Let $a \in R$ be some non-invertible element. Thus, it is contained in the only maximal (= the only prime) ideal of $R$. Consider the localization $S^{-1}R$ of $R$, where $S=\{a^k \; | \; k \in \mathbb{N}\}$. Now the "correspondence theorem for localizations" says that prime ideals of $S^{-1}R$ are in one-to -one correspondence with prime ideals of $R$ not intersecting $S$. But since $a$ is a member of the only prime ideal of $R$, it follows that $S^{-1}R$ must be the zero ring (it is an unital ring with no prime ideals, hence no maximal ideals).

Thus, we have $(1/1)=(0/1)$ in $S^{-1}R$, which by definition means that $a^n=a^n(1-0)=0$ in $R$ for some $n \in \mathbb{N}$.

Another approach (more elementary one): I have a feeling this is just a rephrasing of the proof above, however, it may be more transparent.

Let $a$ be a non-invertible element which is not nilpotent. Then $a$ is contained in some maximal ideal $M$, which is prime.

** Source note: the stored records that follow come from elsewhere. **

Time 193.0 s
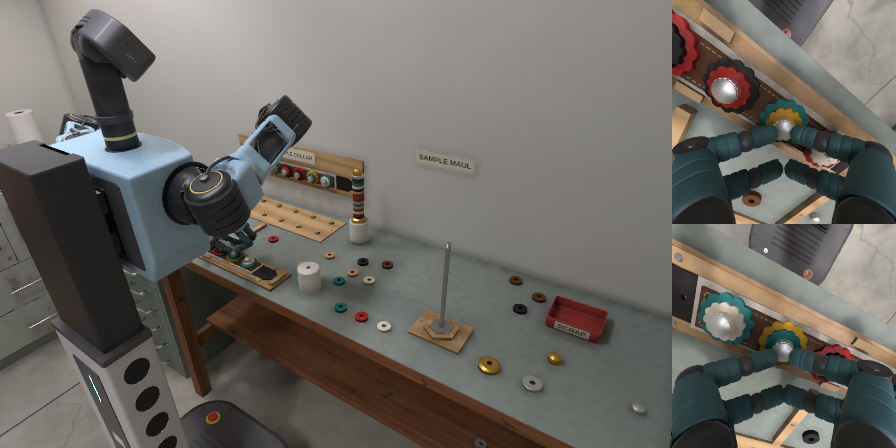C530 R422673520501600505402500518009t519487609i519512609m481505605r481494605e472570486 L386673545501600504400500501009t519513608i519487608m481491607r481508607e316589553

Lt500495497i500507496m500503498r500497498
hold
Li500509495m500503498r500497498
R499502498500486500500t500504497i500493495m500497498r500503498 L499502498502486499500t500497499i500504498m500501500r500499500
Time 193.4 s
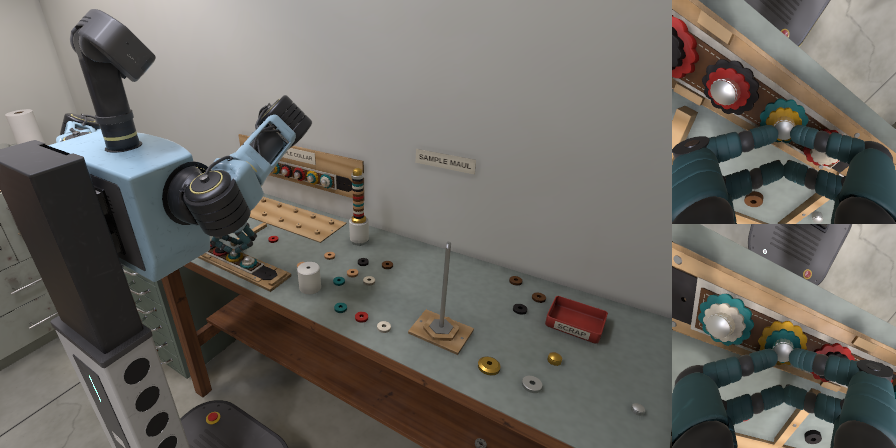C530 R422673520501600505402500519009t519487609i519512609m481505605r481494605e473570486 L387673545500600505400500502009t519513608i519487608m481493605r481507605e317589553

Consider the family of ideals

$$\mathcal{M}=\{I \;|\; a^k \notin I\; \forall k\}$$

Ordered by inclusion. Since $a$ is not nilpotent, $0 \in \mathcal{M}$, hence the collection is nonempty. It is clearly closed under taking unions of chains of ideals. Hence it contains some maximal element $P$. The claim is that $P$ is prime ideal. Consider two elements $x,y \in R \setminus P$. Then we have $xR+P, yR+P \supsetneq P$. Since $P$ was maximal in $\mathcal{M}$, it follows that

$$a^m=xr+p, a^n=ys+q$$

for some $n,m \in \mathbb{N},\;\; r,s \in R, \;\; p,q \in P$. Then $$a^{n+m}=xyrs+xrq+ysp+pq,$$ where $xrq+ysp+pq \in P$. It follows that $xyrs \notin P$, since $a^{n+m}\notin P$. Thus, $xy \notin P$.

We have proved that $P$ is a prime ideal not containing $a$. In particular, $M$ and $P$ are two distinct prime ideals in $R$. Thus, assuming $R$ has only one prime ideal, all non-invertible elements must be nilpotent.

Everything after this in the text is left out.